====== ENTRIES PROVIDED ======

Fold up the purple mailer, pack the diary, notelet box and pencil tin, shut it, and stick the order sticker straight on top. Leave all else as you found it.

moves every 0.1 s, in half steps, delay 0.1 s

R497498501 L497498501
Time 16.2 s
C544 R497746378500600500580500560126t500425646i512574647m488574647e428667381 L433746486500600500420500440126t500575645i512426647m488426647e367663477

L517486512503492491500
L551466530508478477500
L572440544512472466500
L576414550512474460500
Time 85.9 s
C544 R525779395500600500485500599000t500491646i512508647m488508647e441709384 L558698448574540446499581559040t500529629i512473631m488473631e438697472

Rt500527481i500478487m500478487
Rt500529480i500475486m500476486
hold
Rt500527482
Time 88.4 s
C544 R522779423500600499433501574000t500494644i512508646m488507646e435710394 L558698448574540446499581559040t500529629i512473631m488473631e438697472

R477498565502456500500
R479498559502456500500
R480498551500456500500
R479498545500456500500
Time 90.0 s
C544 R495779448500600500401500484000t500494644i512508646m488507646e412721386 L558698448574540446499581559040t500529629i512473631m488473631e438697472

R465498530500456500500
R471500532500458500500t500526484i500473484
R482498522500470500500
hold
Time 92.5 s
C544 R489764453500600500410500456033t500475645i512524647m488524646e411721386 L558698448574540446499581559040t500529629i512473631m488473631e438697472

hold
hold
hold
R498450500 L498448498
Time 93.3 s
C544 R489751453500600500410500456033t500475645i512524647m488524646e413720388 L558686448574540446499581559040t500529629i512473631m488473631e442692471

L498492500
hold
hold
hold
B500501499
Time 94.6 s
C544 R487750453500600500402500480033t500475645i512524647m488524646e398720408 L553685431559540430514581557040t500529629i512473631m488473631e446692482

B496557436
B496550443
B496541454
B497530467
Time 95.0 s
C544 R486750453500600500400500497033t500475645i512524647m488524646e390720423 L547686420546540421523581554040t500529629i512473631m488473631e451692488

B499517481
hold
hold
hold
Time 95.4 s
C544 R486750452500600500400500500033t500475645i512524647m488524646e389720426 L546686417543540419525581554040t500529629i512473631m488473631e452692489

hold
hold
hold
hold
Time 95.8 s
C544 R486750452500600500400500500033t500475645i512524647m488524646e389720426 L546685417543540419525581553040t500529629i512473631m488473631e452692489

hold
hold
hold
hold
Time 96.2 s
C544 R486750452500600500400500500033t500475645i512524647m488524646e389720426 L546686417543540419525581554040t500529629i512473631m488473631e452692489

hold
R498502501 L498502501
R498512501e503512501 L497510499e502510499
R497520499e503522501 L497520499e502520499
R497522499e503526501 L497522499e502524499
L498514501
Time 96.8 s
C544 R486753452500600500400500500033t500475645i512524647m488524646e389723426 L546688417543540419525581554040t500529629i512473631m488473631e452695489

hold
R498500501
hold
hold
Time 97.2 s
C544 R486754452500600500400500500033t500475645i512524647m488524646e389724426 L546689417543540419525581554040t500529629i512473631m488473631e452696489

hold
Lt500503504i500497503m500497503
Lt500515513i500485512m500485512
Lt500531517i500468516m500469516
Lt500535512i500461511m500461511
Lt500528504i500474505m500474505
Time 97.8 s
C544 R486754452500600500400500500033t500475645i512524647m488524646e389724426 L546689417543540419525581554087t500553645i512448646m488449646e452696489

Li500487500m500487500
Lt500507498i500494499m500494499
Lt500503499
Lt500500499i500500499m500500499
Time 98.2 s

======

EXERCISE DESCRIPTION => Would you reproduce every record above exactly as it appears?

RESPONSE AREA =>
Fold up the purple mailer, pack the diary, notelet box and pencil tin, shut it, and stick the order sticker straight on top. Leave all else as you found it.

moves every 0.1 s, in half steps, delay 0.1 s

R497498501 L497498501
Time 16.2 s
C544 R497746378500600500580500560126t500425646i512574647m488574647e428667381 L433746486500600500420500440126t500575645i512426647m488426647e367663477

L517486512503492491500
L551466530508478477500
L572440544512472466500
L576414550512474460500
Time 85.9 s
C544 R525779395500600500485500599000t500491646i512508647m488508647e441709384 L558698448574540446499581559040t500529629i512473631m488473631e438697472

Rt500527481i500478487m500478487
Rt500529480i500475486m500476486
hold
Rt500527482
Time 88.4 s
C544 R522779423500600499433501574000t500494644i512508646m488507646e435710394 L558698448574540446499581559040t500529629i512473631m488473631e438697472

R477498565502456500500
R479498559502456500500
R480498551500456500500
R479498545500456500500
Time 90.0 s
C544 R495779448500600500401500484000t500494644i512508646m488507646e412721386 L558698448574540446499581559040t500529629i512473631m488473631e438697472

R465498530500456500500
R471500532500458500500t500526484i500473484
R482498522500470500500
hold
Time 92.5 s
C544 R489764453500600500410500456033t500475645i512524647m488524646e411721386 L558698448574540446499581559040t500529629i512473631m488473631e438697472

hold
hold
hold
R498450500 L498448498
Time 93.3 s
C544 R489751453500600500410500456033t500475645i512524647m488524646e413720388 L558686448574540446499581559040t500529629i512473631m488473631e442692471

L498492500
hold
hold
hold
B500501499
Time 94.6 s
C544 R487750453500600500402500480033t500475645i512524647m488524646e398720408 L553685431559540430514581557040t500529629i512473631m488473631e446692482

B496557436
B496550443
B496541454
B497530467
Time 95.0 s
C544 R486750453500600500400500497033t500475645i512524647m488524646e390720423 L547686420546540421523581554040t500529629i512473631m488473631e451692488

B499517481
hold
hold
hold
Time 95.4 s
C544 R486750452500600500400500500033t500475645i512524647m488524646e389720426 L546686417543540419525581554040t500529629i512473631m488473631e452692489

hold
hold
hold
hold
Time 95.8 s
C544 R486750452500600500400500500033t500475645i512524647m488524646e389720426 L546685417543540419525581553040t500529629i512473631m488473631e452692489

hold
hold
hold
hold
Time 96.2 s
C544 R486750452500600500400500500033t500475645i512524647m488524646e389720426 L546686417543540419525581554040t500529629i512473631m488473631e452692489

hold
R498502501 L498502501
R498512501e503512501 L497510499e502510499
R497520499e503522501 L497520499e502520499
R497522499e503526501 L497522499e502524499
L498514501
Time 96.8 s
C544 R486753452500600500400500500033t500475645i512524647m488524646e389723426 L546688417543540419525581554040t500529629i512473631m488473631e452695489

hold
R498500501
hold
hold
Time 97.2 s
C544 R486754452500600500400500500033t500475645i512524647m488524646e389724426 L546689417543540419525581554040t500529629i512473631m488473631e452696489

hold
Lt500503504i500497503m500497503
Lt500515513i500485512m500485512
Lt500531517i500468516m500469516
Lt500535512i500461511m500461511
Lt500528504i500474505m500474505
Time 97.8 s
C544 R486754452500600500400500500033t500475645i512524647m488524646e389724426 L546689417543540419525581554087t500553645i512448646m488449646e452696489

Li500487500m500487500
Lt500507498i500494499m500494499
Lt500503499
Lt500500499i500500499m500500499
Time 98.2 s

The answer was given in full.